Le point de convergence qui scelle l'union de la gauche multiculturaliste et de l'islamisme est la haine de l'Occident. Le tiers-monde, particulièrement sa partie arabomusulmane, est devenu le nouveau prolétariat. Le djihad a remplacé la lutte des classes. Les gauchistes perçoivent dans cette fusion entre le gauchisme et certaines formes d'islam une occasion de réengager la lutte contre les puissances occidentales, qui sont bien sûr responsables des misères du monde entier.

Le rapprochement entre la gauche multiculturaliste et l'islam politique ne date pas d'hier. Contrairement à ce qu'éructe sauvagement le « philosophe » Michel Seymour, n'est pas non plus l'invention d'une droite arriérée friande de raccourcis intellectuels. En effet, dès 1920, le militant de gauche Bertrand Russell, qui est aussi l'un des plus grands philosophes du XXe siècle, considérait que l'extrême gauche bolchevique « allie aux aspects de la Révolution française ceux de l'avènement de l'islam . »

Pour Russell, le bolchevisme désigne le courant politique révolutionnaire marxiste défendu par Lénine.

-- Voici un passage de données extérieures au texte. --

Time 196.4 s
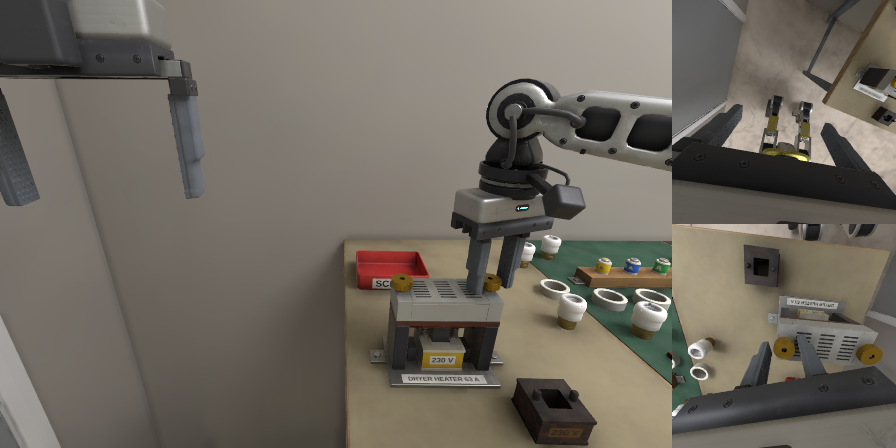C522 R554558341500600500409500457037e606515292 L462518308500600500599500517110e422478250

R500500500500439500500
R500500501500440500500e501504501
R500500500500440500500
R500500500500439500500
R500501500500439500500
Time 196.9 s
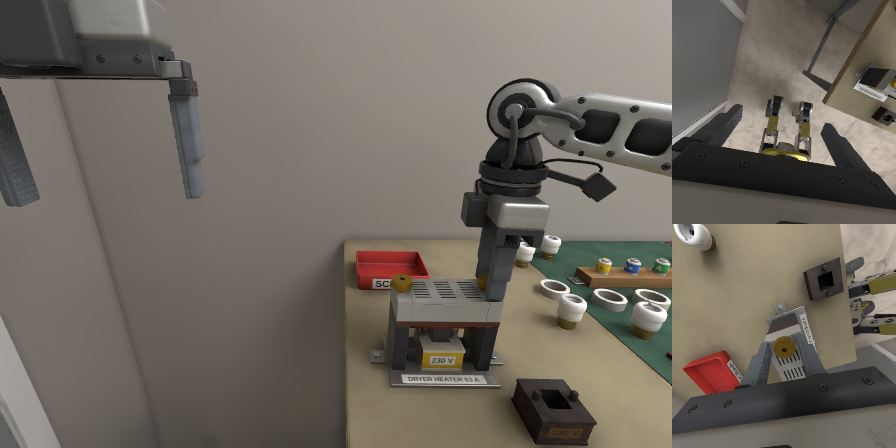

Les bolcheviques considèrent qu'en raison du manque de conscience révolutionnaire de la classe ouvrière, un parti très structuré et constitué comme une sorte d'avant-garde doit propager les germes de la révolution. Les bolcheviques se donnent pour mot d'ordre « la dictature du prolétariat ». Le bolchevisme est une idéologie d'extrême gauche qui partage plusieurs caractéristiques avec la religion.

Premièrement, les textes de certains auteurs communistes font autorité comme le font les Saintes Écritures. Cette idéologie est une prison intellectuelle moyenâgeuse : « Le bolchevisme n'est pas une simple doctrine politique; c'est aussi une religion aux dogmes savants et aux Écritures inspirée. Quand Lénine veut convaincre, il cite, si possible, des textes de Marx et Engels. »

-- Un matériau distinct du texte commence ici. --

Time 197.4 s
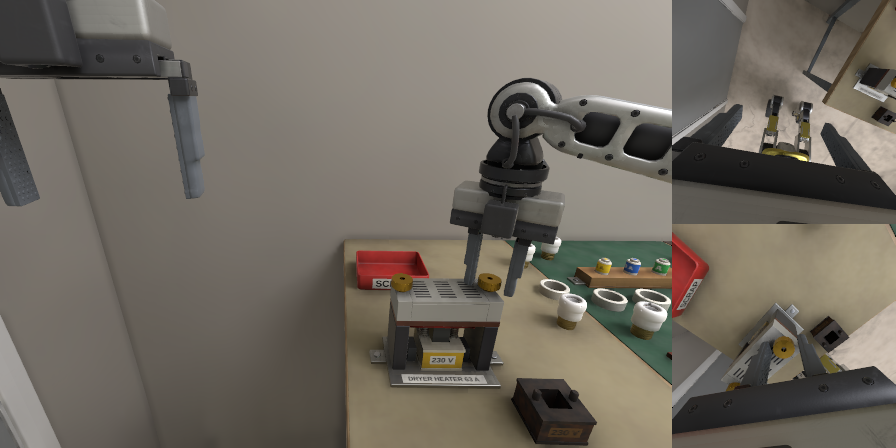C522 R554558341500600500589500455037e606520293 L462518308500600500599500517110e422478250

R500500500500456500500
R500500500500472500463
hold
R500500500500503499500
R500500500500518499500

Deuxièmement, le bolchevisme promet un salut terrestre :

Le bolchevisme a fourni la religion nouvelle. Il promet des choses glorieuses : la fin de l'injustice entre riches et pauvres, la fin de l'esclave économique, la fin de la guerre. Il promet la fin de la lutte des classes qui empoisonne la vie politique et menace notre système industriel de destruction. Il promet la fin du commercialisme, subtile corruption des valeurs qui fait qu'on finit par considérer les choses d'après leur prix, prix dépendant parfois du seul caprice d'oisifs ploutocrates. Il promet un monde où tous, hommes et femmes, garderont leur santé mentale par le travail, où tout travail sera rentable pour la communauté et non pour seuls quelques vampires fortunés . (Bertrand Russell, Pratique et théorie du bolchevisme, Paris, Mercure de France, 1969, p. 25-26.)

Troisièmement, la volonté d'étendre le communisme au monde entier des bolcheviques ressemble à la volonté de conquête de l'islam :

Parmi les religions, le bolchevisme est plus proche de l'islamisme que du christianisme ou du bouddhisme. Le christianisme et le bouddhisme sont avant tout des religions personnelles, avec des doctrines mystiques et l'amour de la contemplation. L'islamisme et le bolchevisme sont des religions pratiques, sociales, non spiritualistes, désireuses conquérir l'Empire d'ici bas. Leurs fondateurs n'auraient jamais résisté à la troisième tentation du désert. (Bertrand Russell, Pratique et théorie du bolchevisme, Paris, Mercure de France, 1969, p. 109.)

Russell peut donc conclure qu'«en tant que phénomène social, il faut voir dans le bolchevisme une religion et non un mouvement politique ordinaire. » Et parmi les religions, c'est à l'islam que ce mouvement d'extrême gauche ressemble le plus, en raison de sa volonté de conquérir la terre entière pour y établir par la force un royaume de justice terrestre.

Russell n'aurait donc pas été surpris de voir Gabriel Nadeau-Dubois dans une soirée où l'on rêve de créer une DPJ islamique. Québec solidaire se porte à la défense de musulmans conservateurs et milite pour le maintien, voire l'accroissement des privilèges accordés aux religieux dans la société. Les gauchistes sacerdotaux de Québec solidaire se font les instruments du retour du religieux dans la politique.